Dear Kimmy,
Today is the one-year anniversary we parted, my love.
We had so many plans for these remaining years together. But God seemed to have rerouted those plans with new plans for us both, and for our boys and their families. I speak of you often these days, I try to tell stories, and share memories together with the littles (grandkids), we laugh and think about those sweet times, especially the summer camping we had together two summers ago, the day trips to the lighthouse, the river, the lake and boat docks. Those seem to be freshest in their little minds.
This time last year my heart was inconsolable. I tried the best I could to pick up the pieces of our life together and move on. But so much was dependent on “us” it just didn’t seem to be possible. After your Memorial, I went to Mexico as we planned, but alone. It was good for me, to worship, reflect and write. In my time of worship, I was crying out to the Lord over and over, “why, just why?” He finally replied, “For My Glory” That was all I needed, was a Word from Jesus. It’s funny how those three words didn’t explain much, but because they came from Him, they are enough for my heart to heal. And I have been healing ever since.
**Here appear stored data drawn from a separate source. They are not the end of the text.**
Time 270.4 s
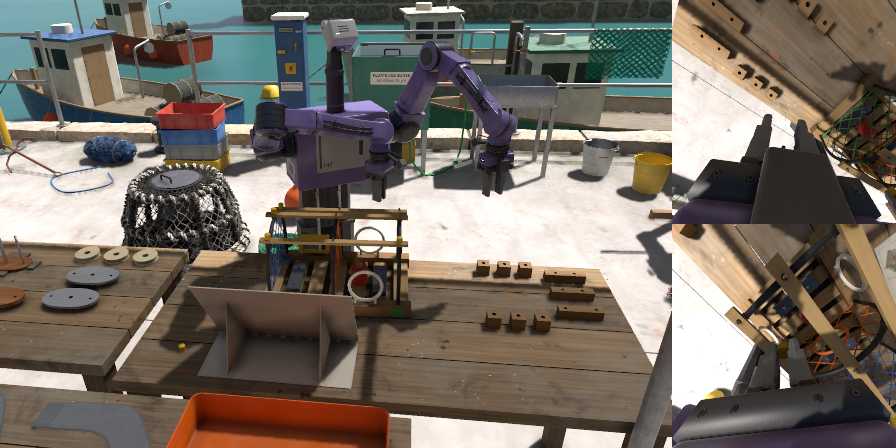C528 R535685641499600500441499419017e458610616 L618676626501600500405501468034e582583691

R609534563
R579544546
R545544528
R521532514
Over the summer, I worked on the house and trained to go on the hike we had planned, but I never could pull it off. The forest fires were just too intense. I went to Micah’s 40th Birthday and got to see first-hand what an incredible man he has become. They say you can tell what kind of person one is by the company they keep. During Micah’s party, I sat with his closest friends and just admired their love for him. They also were fine men and they told stories of Micah’s ministry to us all. You would have cried – I didn’t of course.
I also spent some time with Susie, Gary, Jessie, and their family in Idaho. It was great fun, but the fishing was lousy, too much snowmelt. Susie misses her best friend. She misses having someone – you – to talk to. Susie inherited all your winter clothing. It was neat… and a little weird to see her in your stuff. It makes me smile.
The Holidays were hard on everyone. The memories of last year were bitter. Knowing that you were going to be leaving soon and saying goodbye was painful, and there were too few smiles that year. But in it all, we did have some moments I will never forget. The walks we would take together while pushing your chair. The littles taking turns pushing you, the news of your brother and his wife, and how you cried out, NO! One of the last words you ever said. You and I decorating the tree together, yeah I saw you in your wheelchair, just wishing you could help me with the lights. I know… I never get those things just the way you like them. Did you know I saved the one, that last Christmas ornament, the one you placed on the tree? I marked it with your initials so we could always remember our last Christmas together.
This Christmas was the first without you and as Molly put it, we “just wanted more memories with you.” But we couldn’t, we just couldn’t, you were not there. So, in your honor, we made Gingerbread houses… yes, I did, you know how much I hate those little things, and I also know how much you loved building them with the littles, so I was sure to join in, in your absence. My gingerbread house came out as I expected – awful – I needed you to help me have the stick-to-itiveness for it. All the little designs and gumdrops are all too much for my big hands and little patience.
Then I traveled down to Sean’s for a week of guy time. I sat in the hot tub in the mornings and thought about how we loved to do that together. How we would talk about how we are so proud of him and what a fine man he had become. And commit time together in prayer for him and the family God has for him. Sean’s Christmas was a “bah humbug” Christmas as he put it. Not a decoration in sight. I laughed to myself how you would not have let that stand and would have strung up a string of lights or something to bring him into the spirit, even to his quiet objections.
For me, I am moving forward the best I can without you. I have fulfilled some of our plans together and have made some different ones. I will be writing more, as you have encouraged. Yes, I finished Ghost Patriot, and I am proud of it! I think you would have loved it. I am looking for an RV, like we planned, and taking my books on tour.
I wish you were here, but the Lord has His Glory in mind. I can trust Him for that, as I know you do.
When I catch up with you I will be cutting in to dance with you, the bride of my youth.
Oh, how I loved you, my sweet girl!
- Me (RHP)
PS: Did you catch up with my parents in heaven? They love you so much, be sure to fill them in on everything. Say hello to Luis, he got there just a couple of months after you did.